Sunday, 14 October 2012





My favourite time of year

In my mind early October and late May battle it out for the loveliest time of year. Lately, night skies have been peppered with stars and the Milky Way has been clearly visible. The symphony orchestra of stags has continued to blare out around the clock. (The stags have stationed themselves on crags around the glen for maximum impact.)

The bracken on the hillsides is sinking down in a blaze of fiery gold and the rowans are laden with glossy clusters of berries  In May 2011 I wrote a blog about the devastating effects of a powerful wind we had, which turned all the trees prematurely brown. But nature is clearly putting tree survival to rights with this bumper crop. Half a dozen basking sharks have been cruising up and down the coast between Lochranza and Catacol, and the little ferry to Claonaig has detoured a couple of times to see them.

The fine weather has given us chance to get started on the autumn task of clearing out the ditches but yesterday we took some time off to walk the classic Cock of Arran route, heading up from the campsite and across to Laggan then returning along the coast. Above the Narachan (the old track above the campsite) a stag with a small group of hinds kept us under close watch. We could sense his tension and didn’t linger to agitate him more. Up above, a croaking raven was chasing a golden eagle until the eagle caught a thermal and rose serenely higher and higher.

This route is full of historical and geological interest that I have described in earlier blogs: prehistoric giant millipede tracks, centuries- old graffiti in Ossian’s cave, the Cock of Arran itself, Hutton’s Unconformity and more. At Fairy  Dell, where there is a choice of paths home, we chose the North Newton route because we knew we could get choc ices from Reg at the Whins and eat them whilst having a rest and watching the seals on the rocks below.
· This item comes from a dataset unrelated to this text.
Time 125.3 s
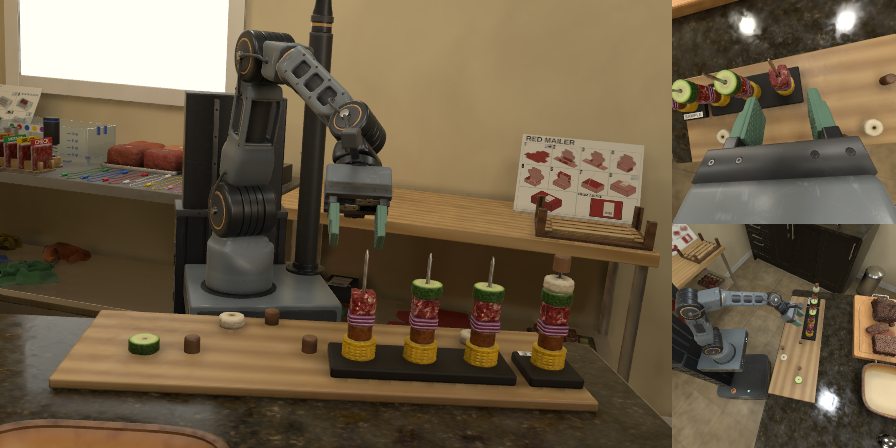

Incidentally, Kitty, who is 81 and has lived in Lochranza for most of her life, says that what is commonly called Fairy Dell is really Dairy Puddle.

Today it’s raining but I’m pleased to report that our newly cleared ditches seem to be working. The weather hasn’t dampened the testosterone-charged atmosphere we inhabit just now. I am reading “The Sea Kingdoms” by Alistair Moffat which discusses Celtic Britain, but not as something past and gone, but something very much alive in the west. Many of us will be following a Celtic tradition soon with turnip lanterns for Hallowe’en. I hadn’t realised that the originals 2,000 years ago were the skulls of enemies stuck on posts to make ghost fences for protection!

The pictures show: Laggan cottage, the Cock of Arran (something else that lost its head some time ago) and the view from the Whins.